(ASI) Secondo la CGIL sette comuni italiani su dieci sono a forte rischio idrogeologico, quasi il 70% degli 8.101 comuni d'Italia. E' il dato che emerge da un report condotto dal sindacato italiano e dalla Fillea (la categoria degli edili del sindacato di Corso d'Italia) presentato oggi in occasione dell'iniziativa “Manutenzione e messa in sicurezza del territorio”.
Dallo studio del sindacato emerge infatti che i comuni italiani potenzialmente a rischio idrogeologico sono 5.581, pari al 68,9% del totale dei comuni italiani. Il tutto per un area coinvolta di 21.551 kmq. Nel dettaglio il 21,2% rappresenta aree franabili per un’area di 13.760 kmq, il 15,8% aree alluvionabili ed il 32% aree franabili e alluvionabili.
Il report, oltre a mettere in luce come “il dissesto idrogeologico, con sette comuni su dieci che sono zone rosse, rappresenta per il nostro paese un problema di notevole rilevanza visti gli ingenti danni arrecati ai beni e soprattutto la perdita di moltissime vite umane”, ha come obiettivo quello di analizzare le risorse destinate dai bilanci nazionale e regionali alle misure per la difesa del suolo. Risorse che molto spesso, giudica la CGIL, “sono inadeguate e mal indirizzate, non permettendo una programmazione seria e duratura degli interventi volti alla difesa del suolo”.
Infatti dall’ultima indagine conoscitiva sulla difesa del suolo della commissione Ambiente della Camera si attesta che per mettere in sicurezza il nostro territorio, sul fronte del rischio idrogeologico, sarebbero necessari 44 miliardi di euro, così ripartiti: 27 miliardi per il centro nord, 13 per il Mezzogiorno e 4 per il sistema costiero. Una stima, “effettuata per difetto”, che è in netto contrasto con le risorse finanziarie rese disponibili dal governo e che sono valutabili in “pochi milioni di euro”. Infatti, riporta lo studio del sindacato di Corso d'Italia, lo scorso anno i finanziamenti messi in campo per la difesa del suolo sono stati pari a 55 milioni di euro, 19 milioni in meno rispetto alla cifra stanziata per il 2009.

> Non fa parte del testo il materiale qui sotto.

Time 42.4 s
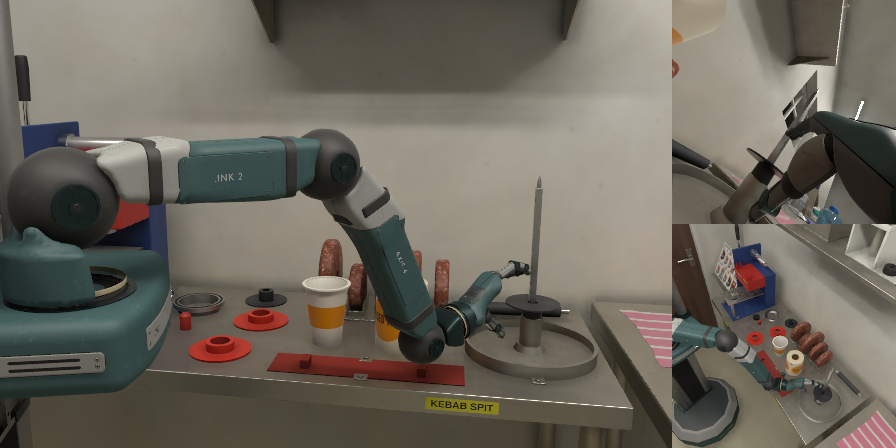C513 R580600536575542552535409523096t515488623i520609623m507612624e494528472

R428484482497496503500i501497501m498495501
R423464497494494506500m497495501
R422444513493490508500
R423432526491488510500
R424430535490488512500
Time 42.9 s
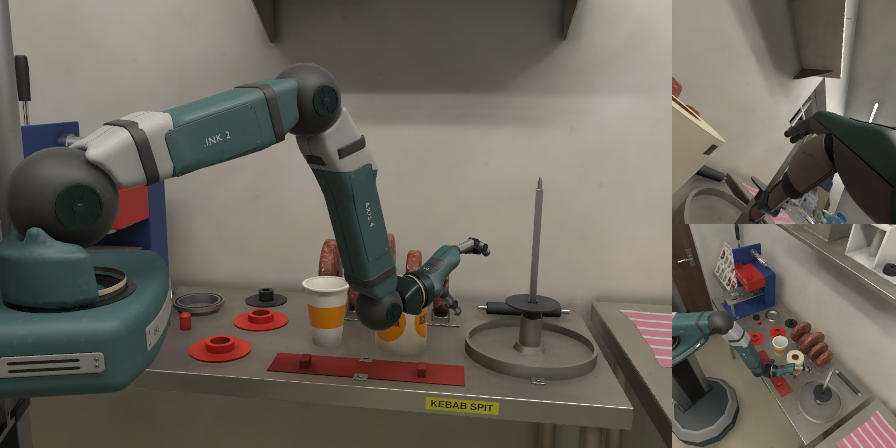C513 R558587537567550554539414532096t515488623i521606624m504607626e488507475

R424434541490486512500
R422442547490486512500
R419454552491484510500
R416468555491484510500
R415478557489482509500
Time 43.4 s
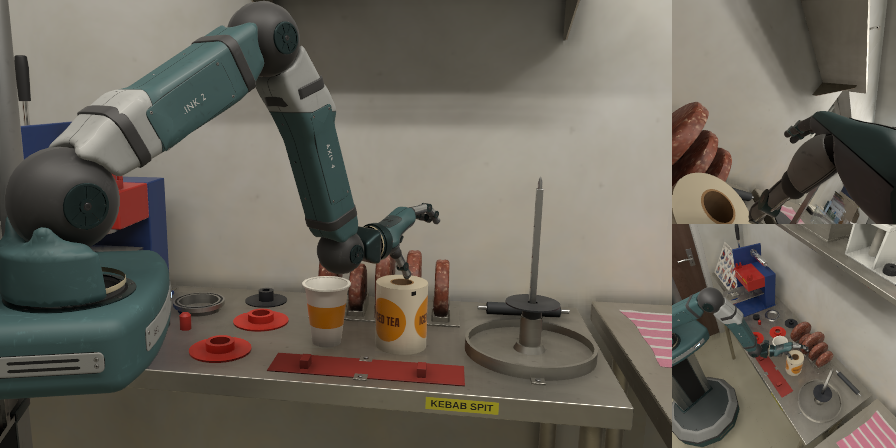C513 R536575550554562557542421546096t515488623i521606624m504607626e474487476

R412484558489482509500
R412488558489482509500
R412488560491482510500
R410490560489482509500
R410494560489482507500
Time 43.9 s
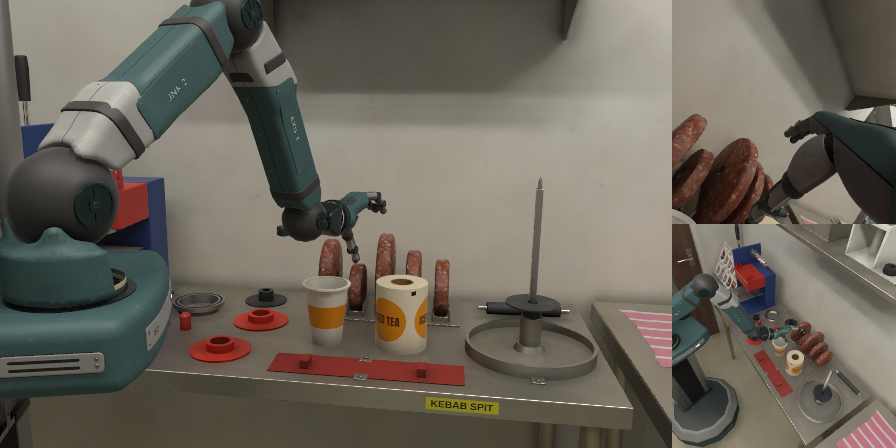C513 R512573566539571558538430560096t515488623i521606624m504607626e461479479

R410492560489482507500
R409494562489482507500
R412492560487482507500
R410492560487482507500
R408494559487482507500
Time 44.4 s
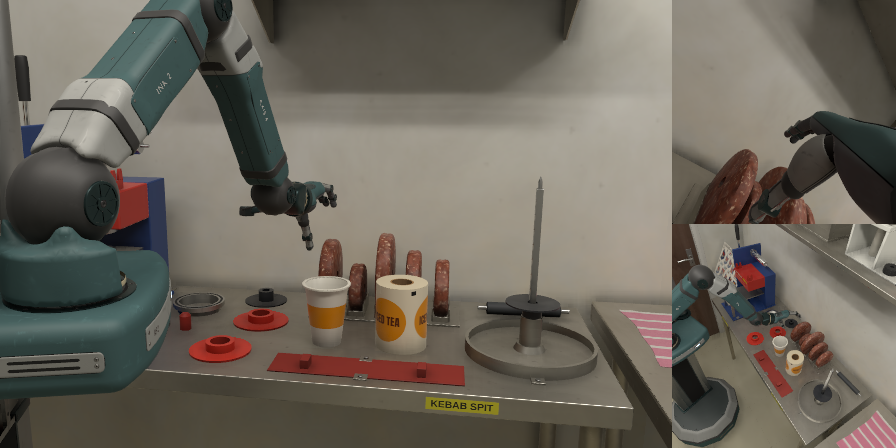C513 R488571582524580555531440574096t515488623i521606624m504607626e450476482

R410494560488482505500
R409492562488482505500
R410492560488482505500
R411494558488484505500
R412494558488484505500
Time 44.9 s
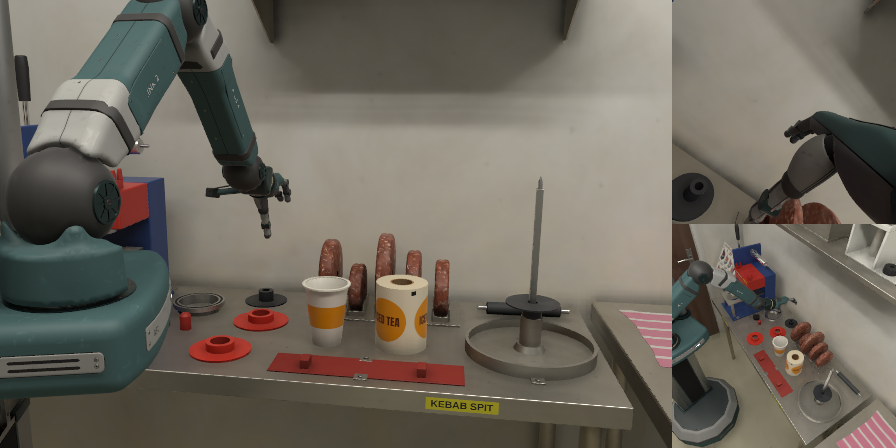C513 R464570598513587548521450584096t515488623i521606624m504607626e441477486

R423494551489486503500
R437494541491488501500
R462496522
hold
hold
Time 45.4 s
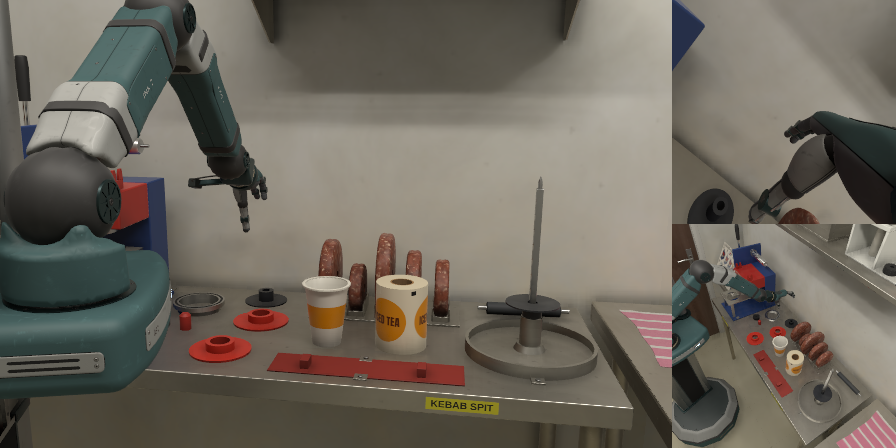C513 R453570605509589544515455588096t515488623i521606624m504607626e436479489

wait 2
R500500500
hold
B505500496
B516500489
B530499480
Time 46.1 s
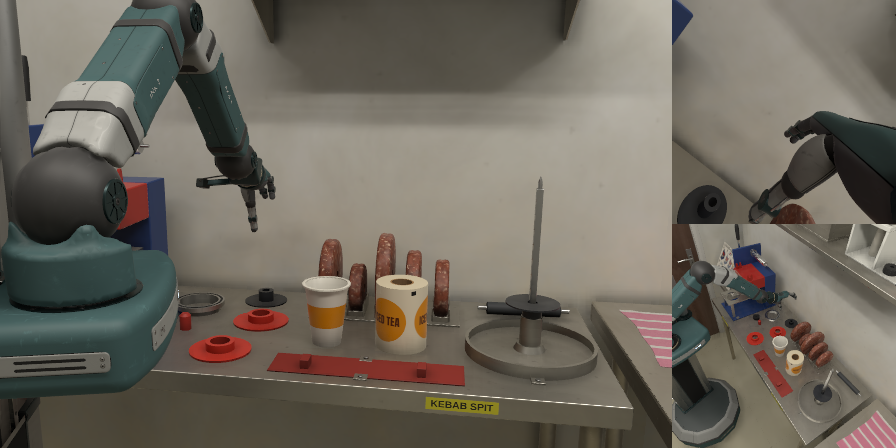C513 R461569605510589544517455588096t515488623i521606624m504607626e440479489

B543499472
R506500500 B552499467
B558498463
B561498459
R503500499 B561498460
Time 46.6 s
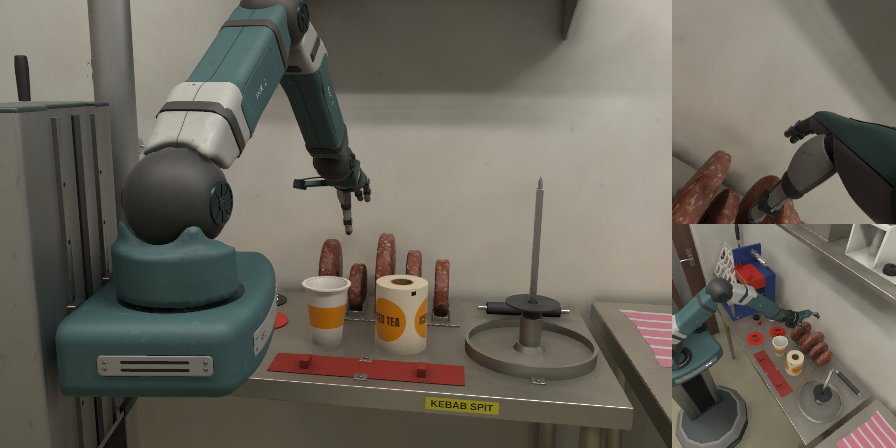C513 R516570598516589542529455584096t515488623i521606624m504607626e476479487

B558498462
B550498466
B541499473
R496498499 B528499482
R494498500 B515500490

E quanto sia sottovalutato il tema della prevenzione emerge anche dalle ben 245 ordinanze di protezione civile che negli ultimi 15 anni hanno riguardato situazioni di rischio idrogeologico. Un numero così elevato di provvedimenti che mette in luce, denuncia il sindacato, “con particolare evidenza la complessiva sottovalutazione di una politica per la difesa del suolo nel paese e l'enorme scarto tra prevenzione ed emergenza”. Infatti, intervenendo quasi esclusivamente per via emergenziale, la CGIL ricorda che vengono superati tutti gli ordinari vincoli urbanistici e l'ordinario iter procedurale, togliendo tutti i poteri agli enti locali e rendendo straordinaria l'attribuzione dei lavori.

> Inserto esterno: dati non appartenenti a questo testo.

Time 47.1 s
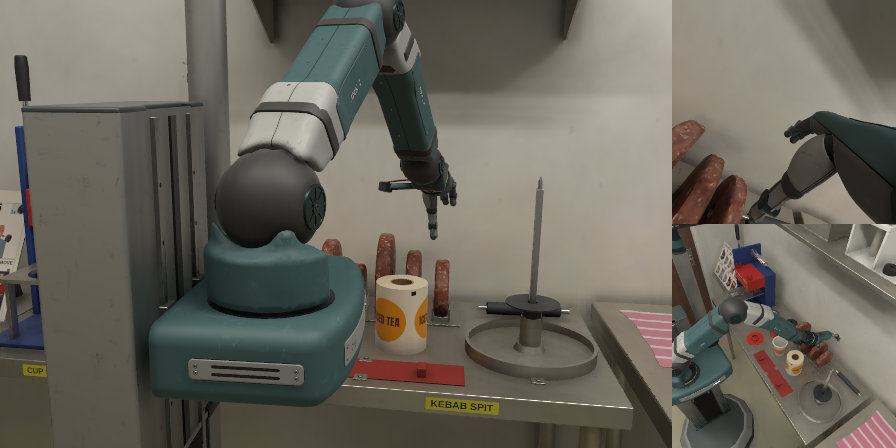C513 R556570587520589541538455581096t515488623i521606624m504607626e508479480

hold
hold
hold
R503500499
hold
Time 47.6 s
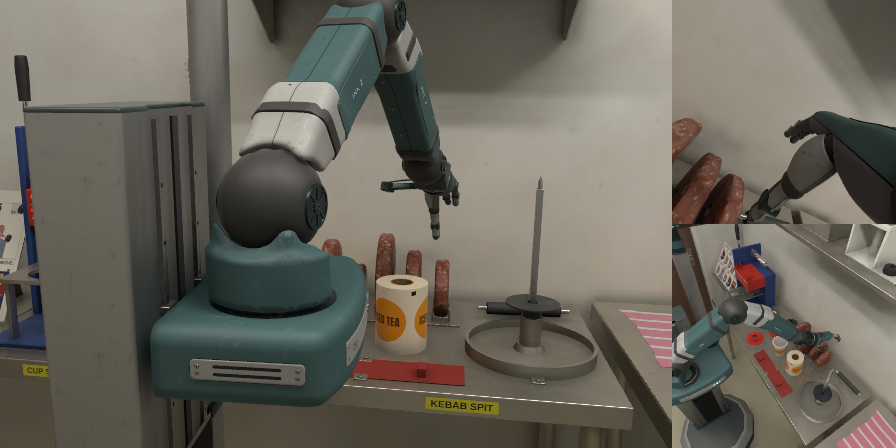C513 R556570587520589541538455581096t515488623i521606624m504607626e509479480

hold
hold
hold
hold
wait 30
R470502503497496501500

Ma intervenire ex post, piuttosto che scegliere la linea strategica della prevenzione, ha anche un costo notevole per le casse dello stato. Solo nell’ultimo anno, infatti, per fronteggiare le principali emergenze, il governo ha dovuto stanziare circa 650 milioni di euro. Risorse investite per il funzionamento della macchina dei soccorsi, per l’alloggiamento e l’assistenza agli sfollati, per supportare e risarcire le attività produttive e i cittadini colpiti e per avviare i primi interventi d’urgenza. Per questo, in conclusione, la CGIL sostiene “la necessità di una opera di prevenzione urgente attraverso la quale affermare una nuova cultura del suolo e del suo utilizzo, scegliendo come priorità la sicurezza della collettività e mettendo fine a quegli usi speculativi e abusivi del territorio che interessano aree sempre maggiori”.